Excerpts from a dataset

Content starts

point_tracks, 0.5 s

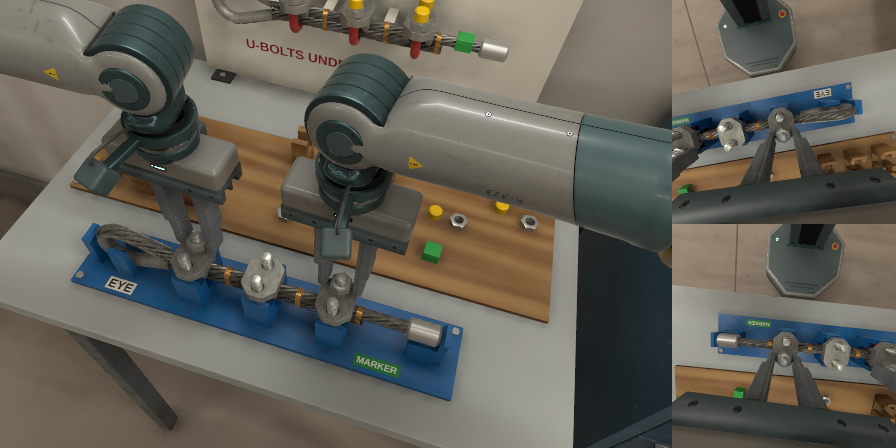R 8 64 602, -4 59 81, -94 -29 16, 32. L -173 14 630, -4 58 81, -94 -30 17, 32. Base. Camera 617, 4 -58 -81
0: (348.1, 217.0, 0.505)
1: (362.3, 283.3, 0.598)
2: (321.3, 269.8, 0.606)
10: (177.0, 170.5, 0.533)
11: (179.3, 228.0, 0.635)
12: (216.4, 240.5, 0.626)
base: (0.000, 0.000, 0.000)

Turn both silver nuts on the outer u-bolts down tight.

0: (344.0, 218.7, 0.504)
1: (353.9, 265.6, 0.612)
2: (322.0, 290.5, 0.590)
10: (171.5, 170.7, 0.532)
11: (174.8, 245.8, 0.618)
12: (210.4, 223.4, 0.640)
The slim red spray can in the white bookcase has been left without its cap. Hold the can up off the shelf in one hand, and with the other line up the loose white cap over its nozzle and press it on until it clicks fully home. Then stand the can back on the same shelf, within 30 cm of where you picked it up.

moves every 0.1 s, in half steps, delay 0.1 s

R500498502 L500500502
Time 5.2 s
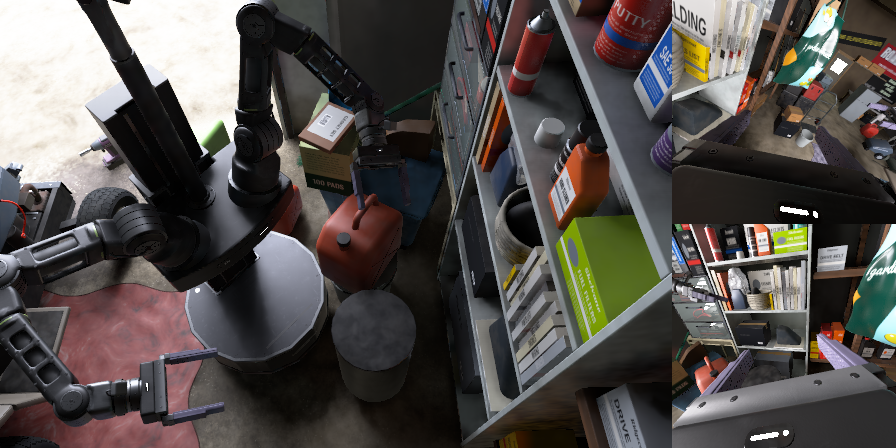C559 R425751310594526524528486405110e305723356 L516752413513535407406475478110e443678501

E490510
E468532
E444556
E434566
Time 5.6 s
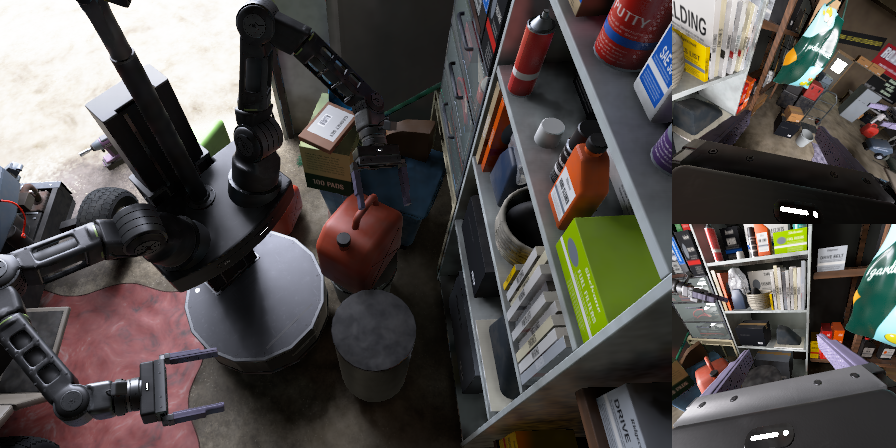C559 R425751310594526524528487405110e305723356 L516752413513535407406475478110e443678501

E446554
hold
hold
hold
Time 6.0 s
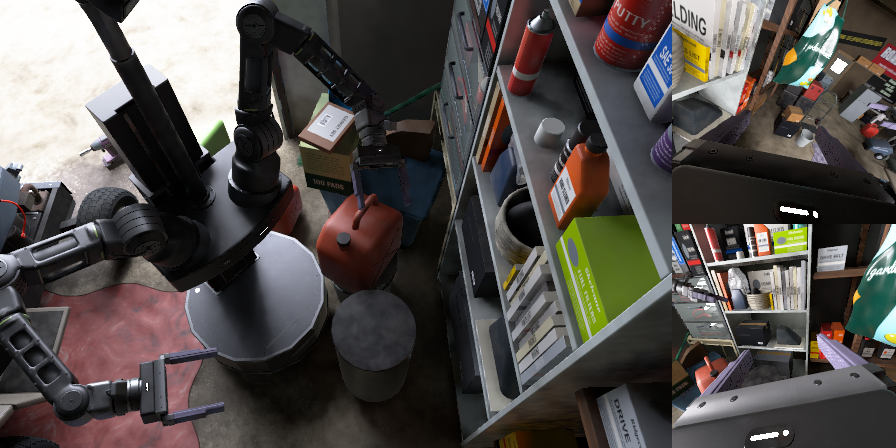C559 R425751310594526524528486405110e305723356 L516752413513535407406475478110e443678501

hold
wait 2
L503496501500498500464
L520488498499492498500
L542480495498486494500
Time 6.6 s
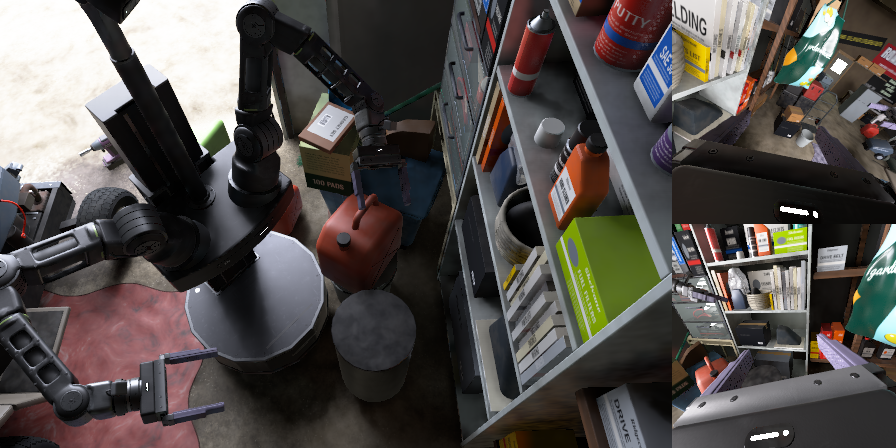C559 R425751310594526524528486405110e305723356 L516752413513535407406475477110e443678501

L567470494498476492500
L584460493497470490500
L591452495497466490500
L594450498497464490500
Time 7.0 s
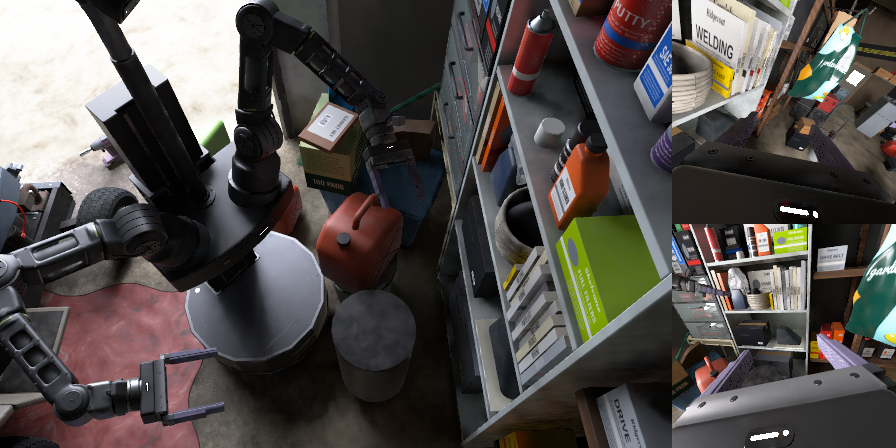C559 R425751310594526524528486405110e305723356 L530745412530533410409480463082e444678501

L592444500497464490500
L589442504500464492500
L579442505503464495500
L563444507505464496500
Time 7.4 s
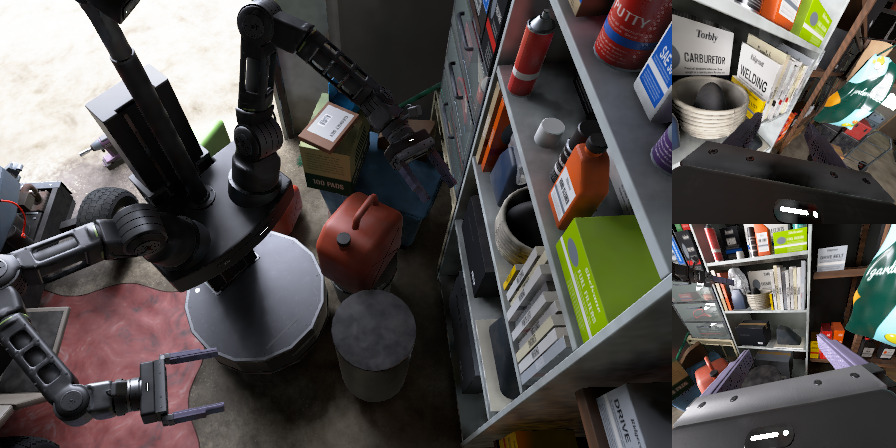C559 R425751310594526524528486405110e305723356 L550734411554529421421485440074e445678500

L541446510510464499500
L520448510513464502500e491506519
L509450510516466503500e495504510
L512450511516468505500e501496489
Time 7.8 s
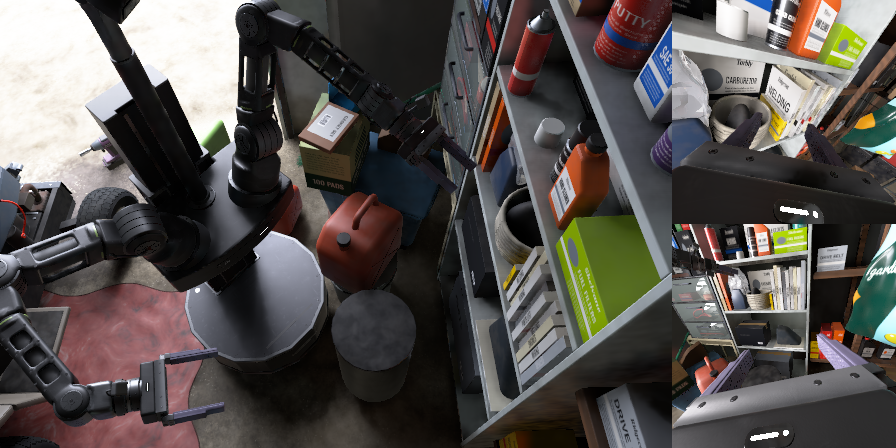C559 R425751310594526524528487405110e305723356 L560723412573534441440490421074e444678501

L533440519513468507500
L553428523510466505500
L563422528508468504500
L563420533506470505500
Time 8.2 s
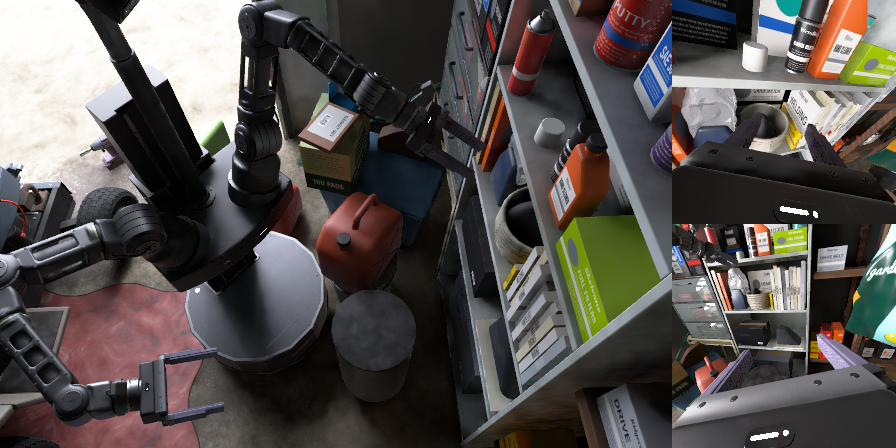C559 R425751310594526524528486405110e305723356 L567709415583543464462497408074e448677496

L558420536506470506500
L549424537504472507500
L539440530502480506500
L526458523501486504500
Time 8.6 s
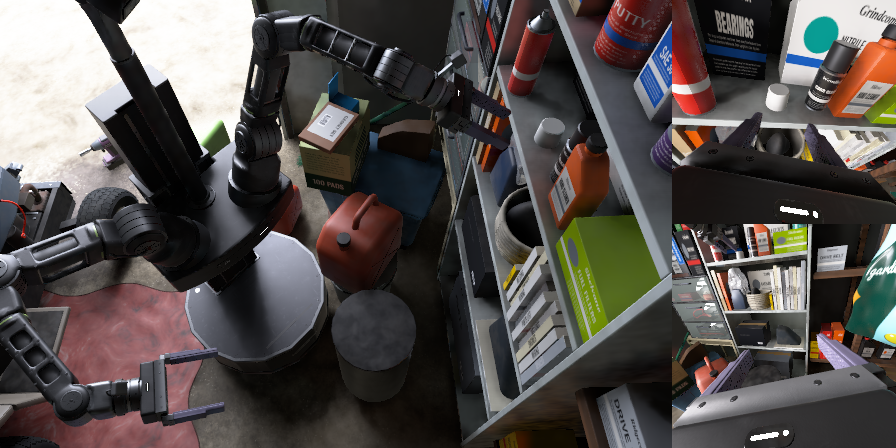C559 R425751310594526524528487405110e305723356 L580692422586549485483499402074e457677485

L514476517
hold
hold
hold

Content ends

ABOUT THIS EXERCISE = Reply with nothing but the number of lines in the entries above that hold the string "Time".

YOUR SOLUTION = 9